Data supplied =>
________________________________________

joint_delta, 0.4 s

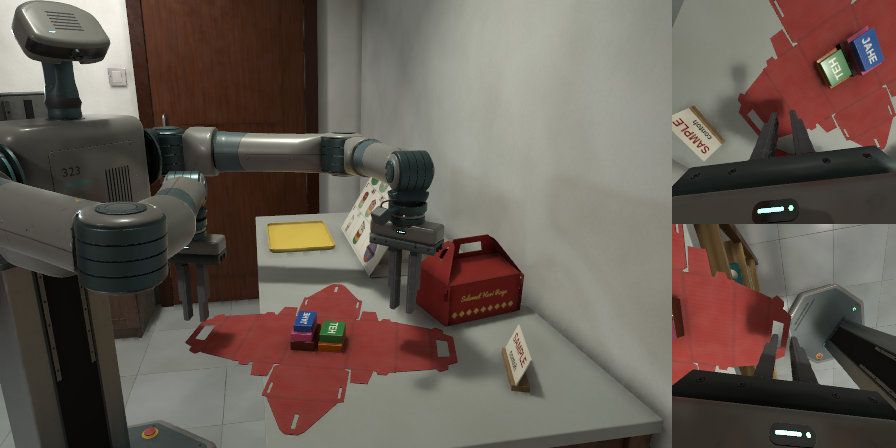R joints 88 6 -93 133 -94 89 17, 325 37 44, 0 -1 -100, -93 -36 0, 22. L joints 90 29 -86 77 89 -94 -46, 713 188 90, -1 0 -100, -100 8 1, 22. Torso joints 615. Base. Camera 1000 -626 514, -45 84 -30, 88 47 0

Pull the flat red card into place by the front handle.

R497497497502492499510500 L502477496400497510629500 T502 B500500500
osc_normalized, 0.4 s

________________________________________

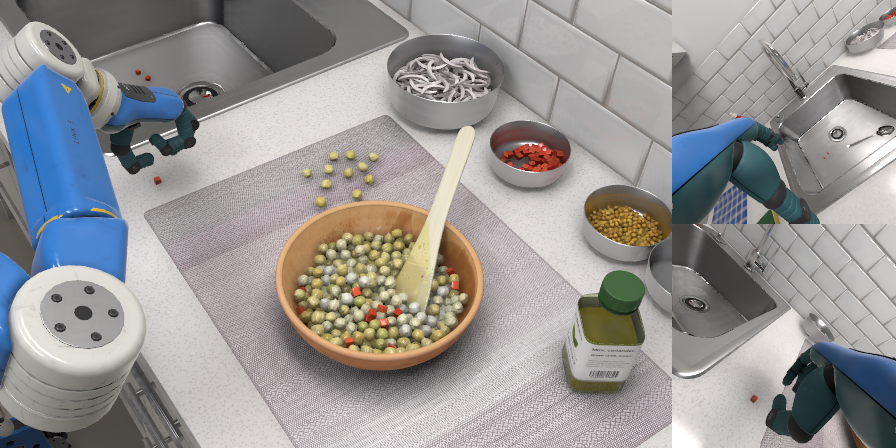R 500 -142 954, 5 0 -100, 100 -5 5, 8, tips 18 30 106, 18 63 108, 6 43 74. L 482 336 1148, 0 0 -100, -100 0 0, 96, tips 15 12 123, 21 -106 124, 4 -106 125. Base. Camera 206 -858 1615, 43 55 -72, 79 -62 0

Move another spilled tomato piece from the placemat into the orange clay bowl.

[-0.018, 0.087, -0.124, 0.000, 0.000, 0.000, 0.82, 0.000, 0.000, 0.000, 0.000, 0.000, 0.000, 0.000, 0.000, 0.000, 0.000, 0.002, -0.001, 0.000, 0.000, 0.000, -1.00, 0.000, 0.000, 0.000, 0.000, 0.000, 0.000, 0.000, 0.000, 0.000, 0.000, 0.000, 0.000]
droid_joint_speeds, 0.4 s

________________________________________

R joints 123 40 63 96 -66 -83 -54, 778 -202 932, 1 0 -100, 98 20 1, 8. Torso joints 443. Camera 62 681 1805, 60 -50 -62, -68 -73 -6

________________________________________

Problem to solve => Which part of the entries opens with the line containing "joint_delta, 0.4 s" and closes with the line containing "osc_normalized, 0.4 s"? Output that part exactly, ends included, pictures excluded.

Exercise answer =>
joint_delta, 0.4 s

R joints 88 6 -93 133 -94 89 17, 325 37 44, 0 -1 -100, -93 -36 0, 22. L joints 90 29 -86 77 89 -94 -46, 713 188 90, -1 0 -100, -100 8 1, 22. Torso joints 615. Base. Camera 1000 -626 514, -45 84 -30, 88 47 0

Pull the flat red card into place by the front handle.

R497497497502492499510500 L502477496400497510629500 T502 B500500500
osc_normalized, 0.4 s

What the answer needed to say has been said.